Tuesday, October 2, 2012

Living Under Drones

Courtesy of globalpost
Photographer:  Thir Khan
 January 21, 2011:  Pakistani tribesmen protest US drone attacks in Miranshah, the main town in North Waziristan district. Witnesses told news reporters the drones were killing innocent people in the tribal areas. AFP reports a 2010 campaign doubled missile attacks in the tribal area with around 100 drone strikes killing more than 650 people.

Truthout reports on the horrific drone killings of Pakistani civilians.  Robert Naiman, Policy Director of Just Foreign Policy writes:
It's Official Dogma in political Washington right now that you can't touch the Pakistan drone strike policy. "Wasting bad guys for free" is too popular, the story says; besides, Democrats have to have some military killing of foreigners that they're for, to give them political cover for the military killing of foreigners that they're against. Most Democrats want to get U.S. troops the hell out of Afghanistan (outside of Official Washington, most Republicans agree.) But, the story goes, these Democrats have to have an "alternative," and the "alternative" is drone strikes.
According to a new study by human rights researchers at Stanford and N.Y.U., "Living Under Drones,"  U.S. "counter-terrorism" officials are greatly underreporting the number of civilians killed by these unmanned combat aerial vehicles



The study also cites The Bureau of Investigative Journalism, reporting 474 to 884 civilian deaths since 2004, including 176 children.

BraveNewFoundation speaks with researchers and Pakistani civilians who have experienced these traumatizing and psychologically debilitating attacks in Northwest Pakistan, been injured, or known others who have been killed:

 

Mr.
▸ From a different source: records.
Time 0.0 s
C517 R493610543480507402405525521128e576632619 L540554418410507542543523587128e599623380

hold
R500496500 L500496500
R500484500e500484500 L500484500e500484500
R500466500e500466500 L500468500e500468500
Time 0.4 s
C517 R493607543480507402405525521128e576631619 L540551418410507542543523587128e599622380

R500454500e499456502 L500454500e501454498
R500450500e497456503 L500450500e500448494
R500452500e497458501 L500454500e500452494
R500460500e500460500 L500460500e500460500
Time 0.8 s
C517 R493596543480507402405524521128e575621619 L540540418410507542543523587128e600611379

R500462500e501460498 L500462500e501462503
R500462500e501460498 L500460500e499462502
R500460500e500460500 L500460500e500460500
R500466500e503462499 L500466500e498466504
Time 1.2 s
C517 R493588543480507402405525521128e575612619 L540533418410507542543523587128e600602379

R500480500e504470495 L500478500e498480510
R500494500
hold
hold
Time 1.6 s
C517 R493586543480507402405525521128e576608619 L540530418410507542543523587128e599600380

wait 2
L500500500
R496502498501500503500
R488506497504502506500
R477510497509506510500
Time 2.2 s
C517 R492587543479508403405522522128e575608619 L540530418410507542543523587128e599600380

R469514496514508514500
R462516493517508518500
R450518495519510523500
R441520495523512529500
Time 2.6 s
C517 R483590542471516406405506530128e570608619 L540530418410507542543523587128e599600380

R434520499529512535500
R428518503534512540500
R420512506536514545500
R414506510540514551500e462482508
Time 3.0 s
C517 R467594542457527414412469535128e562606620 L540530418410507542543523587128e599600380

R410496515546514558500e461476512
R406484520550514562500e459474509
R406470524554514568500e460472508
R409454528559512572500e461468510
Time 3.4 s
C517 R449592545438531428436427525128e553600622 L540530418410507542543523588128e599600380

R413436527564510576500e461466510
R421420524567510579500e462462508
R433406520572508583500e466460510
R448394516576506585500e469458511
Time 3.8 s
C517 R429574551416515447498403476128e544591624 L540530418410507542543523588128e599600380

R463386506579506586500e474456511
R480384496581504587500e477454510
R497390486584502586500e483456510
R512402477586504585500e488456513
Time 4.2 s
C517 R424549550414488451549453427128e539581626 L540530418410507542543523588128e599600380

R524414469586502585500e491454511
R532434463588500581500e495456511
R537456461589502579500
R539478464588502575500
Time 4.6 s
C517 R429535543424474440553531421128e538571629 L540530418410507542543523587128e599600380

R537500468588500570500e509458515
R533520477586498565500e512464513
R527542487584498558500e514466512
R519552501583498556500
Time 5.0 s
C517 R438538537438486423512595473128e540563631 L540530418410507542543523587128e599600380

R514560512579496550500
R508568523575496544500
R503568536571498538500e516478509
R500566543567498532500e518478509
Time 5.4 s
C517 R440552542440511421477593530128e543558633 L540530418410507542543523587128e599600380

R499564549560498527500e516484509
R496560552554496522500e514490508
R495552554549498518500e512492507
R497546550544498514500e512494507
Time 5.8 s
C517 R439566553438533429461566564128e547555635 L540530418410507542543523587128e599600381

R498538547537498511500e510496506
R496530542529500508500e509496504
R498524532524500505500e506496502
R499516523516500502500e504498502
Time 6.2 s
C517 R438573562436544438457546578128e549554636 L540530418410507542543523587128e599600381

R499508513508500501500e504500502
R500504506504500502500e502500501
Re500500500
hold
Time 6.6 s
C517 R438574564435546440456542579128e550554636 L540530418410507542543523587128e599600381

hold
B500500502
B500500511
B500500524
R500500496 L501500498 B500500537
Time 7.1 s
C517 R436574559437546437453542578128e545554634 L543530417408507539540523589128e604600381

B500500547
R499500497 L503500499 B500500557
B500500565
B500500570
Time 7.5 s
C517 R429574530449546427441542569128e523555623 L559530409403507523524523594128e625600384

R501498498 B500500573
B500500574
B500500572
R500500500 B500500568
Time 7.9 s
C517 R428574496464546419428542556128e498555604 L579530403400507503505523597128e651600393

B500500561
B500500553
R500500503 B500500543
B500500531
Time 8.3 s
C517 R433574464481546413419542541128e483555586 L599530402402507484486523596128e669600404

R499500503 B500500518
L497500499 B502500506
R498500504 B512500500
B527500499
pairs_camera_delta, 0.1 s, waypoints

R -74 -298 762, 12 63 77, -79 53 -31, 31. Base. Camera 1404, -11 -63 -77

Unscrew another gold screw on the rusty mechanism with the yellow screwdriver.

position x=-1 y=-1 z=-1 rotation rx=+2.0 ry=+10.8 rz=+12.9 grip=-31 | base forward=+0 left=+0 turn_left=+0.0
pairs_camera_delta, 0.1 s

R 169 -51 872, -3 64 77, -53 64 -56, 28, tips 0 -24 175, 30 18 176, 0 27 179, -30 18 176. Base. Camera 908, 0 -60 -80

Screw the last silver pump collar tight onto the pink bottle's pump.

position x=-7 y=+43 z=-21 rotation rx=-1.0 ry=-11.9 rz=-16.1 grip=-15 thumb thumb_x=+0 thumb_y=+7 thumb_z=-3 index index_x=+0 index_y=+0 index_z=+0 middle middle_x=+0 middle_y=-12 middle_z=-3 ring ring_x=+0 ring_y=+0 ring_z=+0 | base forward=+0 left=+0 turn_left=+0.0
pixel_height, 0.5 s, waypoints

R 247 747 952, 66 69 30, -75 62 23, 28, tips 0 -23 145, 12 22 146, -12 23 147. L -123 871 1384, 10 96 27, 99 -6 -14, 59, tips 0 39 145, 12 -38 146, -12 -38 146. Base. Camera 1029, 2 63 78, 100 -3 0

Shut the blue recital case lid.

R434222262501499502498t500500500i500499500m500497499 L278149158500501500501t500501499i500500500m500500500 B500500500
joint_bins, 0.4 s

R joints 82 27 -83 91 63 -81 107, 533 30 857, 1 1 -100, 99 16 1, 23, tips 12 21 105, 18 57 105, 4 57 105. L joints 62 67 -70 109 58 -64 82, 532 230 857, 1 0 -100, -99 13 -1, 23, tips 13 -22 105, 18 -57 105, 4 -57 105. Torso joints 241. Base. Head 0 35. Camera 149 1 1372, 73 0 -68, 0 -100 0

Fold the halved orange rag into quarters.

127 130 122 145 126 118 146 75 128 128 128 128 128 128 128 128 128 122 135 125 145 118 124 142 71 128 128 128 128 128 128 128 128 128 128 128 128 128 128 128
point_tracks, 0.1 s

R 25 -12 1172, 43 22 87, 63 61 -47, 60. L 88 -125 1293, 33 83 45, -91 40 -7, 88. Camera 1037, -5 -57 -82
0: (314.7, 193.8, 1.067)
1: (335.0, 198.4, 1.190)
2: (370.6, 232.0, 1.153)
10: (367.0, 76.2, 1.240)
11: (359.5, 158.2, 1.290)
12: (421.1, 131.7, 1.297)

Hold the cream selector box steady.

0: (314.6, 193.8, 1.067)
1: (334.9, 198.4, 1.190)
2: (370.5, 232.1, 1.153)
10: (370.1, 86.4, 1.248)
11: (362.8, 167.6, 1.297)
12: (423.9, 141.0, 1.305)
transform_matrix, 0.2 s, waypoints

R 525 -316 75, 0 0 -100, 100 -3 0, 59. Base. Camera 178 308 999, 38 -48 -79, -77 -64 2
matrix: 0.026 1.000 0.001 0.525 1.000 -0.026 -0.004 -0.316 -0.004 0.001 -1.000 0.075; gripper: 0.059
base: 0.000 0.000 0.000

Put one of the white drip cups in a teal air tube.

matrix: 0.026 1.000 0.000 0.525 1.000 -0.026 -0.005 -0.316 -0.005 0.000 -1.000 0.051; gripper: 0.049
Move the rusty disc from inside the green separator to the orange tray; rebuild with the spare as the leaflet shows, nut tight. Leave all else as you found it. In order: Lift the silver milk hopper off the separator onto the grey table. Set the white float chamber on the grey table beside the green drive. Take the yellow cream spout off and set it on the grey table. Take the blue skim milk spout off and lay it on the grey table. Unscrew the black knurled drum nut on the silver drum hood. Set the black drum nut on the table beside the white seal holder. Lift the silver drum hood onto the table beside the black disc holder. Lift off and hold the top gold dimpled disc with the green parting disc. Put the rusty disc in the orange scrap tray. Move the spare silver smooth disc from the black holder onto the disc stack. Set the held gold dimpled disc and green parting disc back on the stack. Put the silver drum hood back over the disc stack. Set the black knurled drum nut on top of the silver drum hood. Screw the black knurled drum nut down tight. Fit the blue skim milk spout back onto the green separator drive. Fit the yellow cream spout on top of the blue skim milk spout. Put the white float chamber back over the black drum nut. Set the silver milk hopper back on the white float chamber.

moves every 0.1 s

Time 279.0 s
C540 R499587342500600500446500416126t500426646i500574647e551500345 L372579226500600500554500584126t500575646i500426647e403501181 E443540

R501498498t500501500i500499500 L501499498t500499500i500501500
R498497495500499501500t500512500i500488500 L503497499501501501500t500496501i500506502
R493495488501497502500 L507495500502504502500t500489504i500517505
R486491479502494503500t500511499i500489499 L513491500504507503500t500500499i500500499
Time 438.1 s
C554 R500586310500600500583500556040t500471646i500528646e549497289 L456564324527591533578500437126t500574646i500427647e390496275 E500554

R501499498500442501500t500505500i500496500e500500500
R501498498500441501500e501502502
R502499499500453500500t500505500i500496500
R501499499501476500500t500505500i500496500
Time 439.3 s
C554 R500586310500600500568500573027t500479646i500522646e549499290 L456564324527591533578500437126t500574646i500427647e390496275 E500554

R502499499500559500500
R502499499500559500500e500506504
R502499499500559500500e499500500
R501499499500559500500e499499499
Naiman joins 34 other Americans in a Codepink delegationOctober 3-10, "meeting with the families of victims of US drone strikes, participating in a peace march against the drone strikes, and delivering a petition to US and Pakistani officials from Americans, calling for the drone strike policy to end."

In his article, Mr. Naiman summarizes why drone attacks should end, asserting that they have killed and harmed too many civilians, they aren't making the U.S. safer, they have turned the Pakistani public against the U.S. (with 3/4th of the people now considering the U.S. its enemy), and that they violate international and U.S. law and undermine democracy.